Not long ago we looked at comet C/2011 N3 (SOHO), discovered last July just two days before it plunged into the Sun, evaporating some 100,000 kilometers above the solar surface. It was startling to learn that the SOHO observatory is tracking numerous ‘Sun-grazers,’ comets whose fatal encounters with our star are occurring roughly once every three days. Now comes news that Sagittarius A*, the supermassive black hole at the center of the Milky Way, is producing X-ray flares about once a day, thought by some to be the result of similar debris in the process of destruction.

The flares last just a few hours, according to researchers working with data from the Chandra X-Ray Observatory, and can reach brightness levels up to 100 times what is normally observed in the black hole region. Kastytis Zubovas (University of Leicester) thinks we’re seeing asteroids and comets passing within 160 million kilometers of the black hole (roughly 1 AU), at which point they would likely be broken apart by tidal forces and eventually vaporized as they move through the hot, thin gas surrounding and feeding Sgr A*.

“As a reality check, we worked out that a few trillion asteroids should have been removed by the black hole over the 10-billion-year lifetime of the galaxy,” said co-author Sera Markoff of the University of Amsterdam in the Netherlands. “Only a small fraction of the total would have been consumed, so the supply of asteroids would hardly be depleted.”

Image (click to enlarge): The panel on the left is an image containing nearly a million seconds of Chandra observing of the region around the black hole, with red representing low-energy X-rays, green as medium-energy X-rays, and blue being the highest. An asteroid that undergoes a close encounter with another object, such as a star or planet, can be thrown into an orbit headed towards Sgr A*, as seen in a series of artist’s illustrations beginning with the top-right panel. If the asteroid passes within about 100 million miles of the black hole, roughly the distance between the Earth and the Sun, it would be torn into pieces by the tidal forces from the black hole (middle-right panel). These fragments would then be vaporized by friction as they pass through the hot, thin gas flowing onto Sgr A*, similar to a meteor heating up and glowing as it falls through Earth’s atmosphere. A flare is produced (bottom-right panel) and eventually the remains of the asteroid are swallowed by the black hole. Credit: X-ray: NASA/CXC/MIT/F. Baganoff et al.; Illustrations: NASA/CXC/M.Weiss.

To generate flares large enough for Chandra to see, the objects in question would have to be roughly 10 kilometers in radius or larger. These are relatively small events compared to what might happen when an entire star passed too close to a supermassive black hole, which would power a spectacularly bright flare of the kind that has been observed in other galaxies. But disintegrating stars are thought to be rare, while the Chandra flares are common, and last only hours compared to the larger events, which can be studied for a period of months.

Zubovas and team have developed a model that looks at the asteroid population passing near Sagittarius A*, one that offers criteria for testing whether a given flare is the result of an external object encountering the black hole or the result of instabilities within the accretion disk already around it. From the paper:

The least constrained parts of the model have to do with the exact distribution of asteroids and their orbits in the hypothesised ”Super-Oort cloud” around Sgr A* and with conversion of the bulk kinetic energy of the asteroids into electromagnetic radiation. However, there almost certainly are asteroids in the central few pc of the Galaxy and the processes described here must occur. Our paper makes several estimates of the e?ects that asteroids have on the luminosity of Sgr A* and suggests a method to distinguish between such externally caused ?ares and accretion-instability caused ones. If future observations reveal that asteroid disruptions are responsible for at least a fraction of the ?ares, this would be an important step in understanding the accretion processes in Sgr A*. In addition, further investigation may help constrain the size of the asteroid population in the Galactic centre.

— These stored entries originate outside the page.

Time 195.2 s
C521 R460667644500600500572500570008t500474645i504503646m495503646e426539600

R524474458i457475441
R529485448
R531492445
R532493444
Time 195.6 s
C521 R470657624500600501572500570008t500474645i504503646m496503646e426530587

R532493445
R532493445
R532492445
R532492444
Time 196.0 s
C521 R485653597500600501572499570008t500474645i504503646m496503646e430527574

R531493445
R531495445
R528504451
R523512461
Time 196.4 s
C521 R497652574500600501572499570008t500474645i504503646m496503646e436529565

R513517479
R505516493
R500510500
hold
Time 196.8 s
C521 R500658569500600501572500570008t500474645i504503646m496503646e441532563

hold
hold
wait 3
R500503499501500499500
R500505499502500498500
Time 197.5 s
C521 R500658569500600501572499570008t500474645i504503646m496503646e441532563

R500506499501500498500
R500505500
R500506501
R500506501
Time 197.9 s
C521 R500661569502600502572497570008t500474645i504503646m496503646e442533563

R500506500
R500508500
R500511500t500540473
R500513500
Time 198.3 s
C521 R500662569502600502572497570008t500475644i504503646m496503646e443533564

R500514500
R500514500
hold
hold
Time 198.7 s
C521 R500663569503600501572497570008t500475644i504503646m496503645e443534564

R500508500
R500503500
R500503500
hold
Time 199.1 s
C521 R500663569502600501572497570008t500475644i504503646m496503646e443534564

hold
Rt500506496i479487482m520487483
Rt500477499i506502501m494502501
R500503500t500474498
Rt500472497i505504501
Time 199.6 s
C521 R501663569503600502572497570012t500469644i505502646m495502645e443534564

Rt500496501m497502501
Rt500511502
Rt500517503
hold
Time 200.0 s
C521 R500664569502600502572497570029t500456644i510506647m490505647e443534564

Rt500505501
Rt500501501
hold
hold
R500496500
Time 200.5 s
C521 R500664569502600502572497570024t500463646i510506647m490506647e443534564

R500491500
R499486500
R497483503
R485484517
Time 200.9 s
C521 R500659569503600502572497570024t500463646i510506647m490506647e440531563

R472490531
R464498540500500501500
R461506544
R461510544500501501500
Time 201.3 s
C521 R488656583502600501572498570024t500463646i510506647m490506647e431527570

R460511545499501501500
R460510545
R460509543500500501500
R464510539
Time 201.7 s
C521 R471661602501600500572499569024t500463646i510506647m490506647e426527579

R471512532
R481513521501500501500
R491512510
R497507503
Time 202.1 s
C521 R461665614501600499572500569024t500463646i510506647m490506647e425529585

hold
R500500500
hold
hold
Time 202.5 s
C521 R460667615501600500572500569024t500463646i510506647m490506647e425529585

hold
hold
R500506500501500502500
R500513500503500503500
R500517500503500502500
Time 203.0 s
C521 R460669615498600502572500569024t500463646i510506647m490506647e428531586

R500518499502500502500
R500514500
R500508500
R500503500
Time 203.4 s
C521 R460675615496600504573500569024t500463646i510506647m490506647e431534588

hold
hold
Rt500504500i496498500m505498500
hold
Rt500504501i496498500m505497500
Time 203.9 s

So we’re looking at what can be called a ‘Super-Oort’ cloud, a thick torus of asteroids stripped from their parent stars that surrounds our galaxy’s supermassive black hole. Interestingly enough, the Chandra data fall in line with earlier work suggesting that this cloud of asteroids and planets may have formed through star formation episodes inside the massive accretion disk itself, during phases when the black hole grew rapidly. The asteroids would be drawn from this cloud of stars whenever one of the stars passed too close to the black hole. Where Zubovas’ team differs from some earlier theorists is in seeing the Chandra flares as the result of asteroid interactions with the black hole rather than stars, the latter being of insufficient density to produce the small and frequent flares we see happening in the region of Sgr A*.

The paper is Zubovas et al., “Sgr A* flares: tidal disruption of asteroids and planets?” accepted for publication in Monthly Notices of the Royal Astronomical Society (preprint).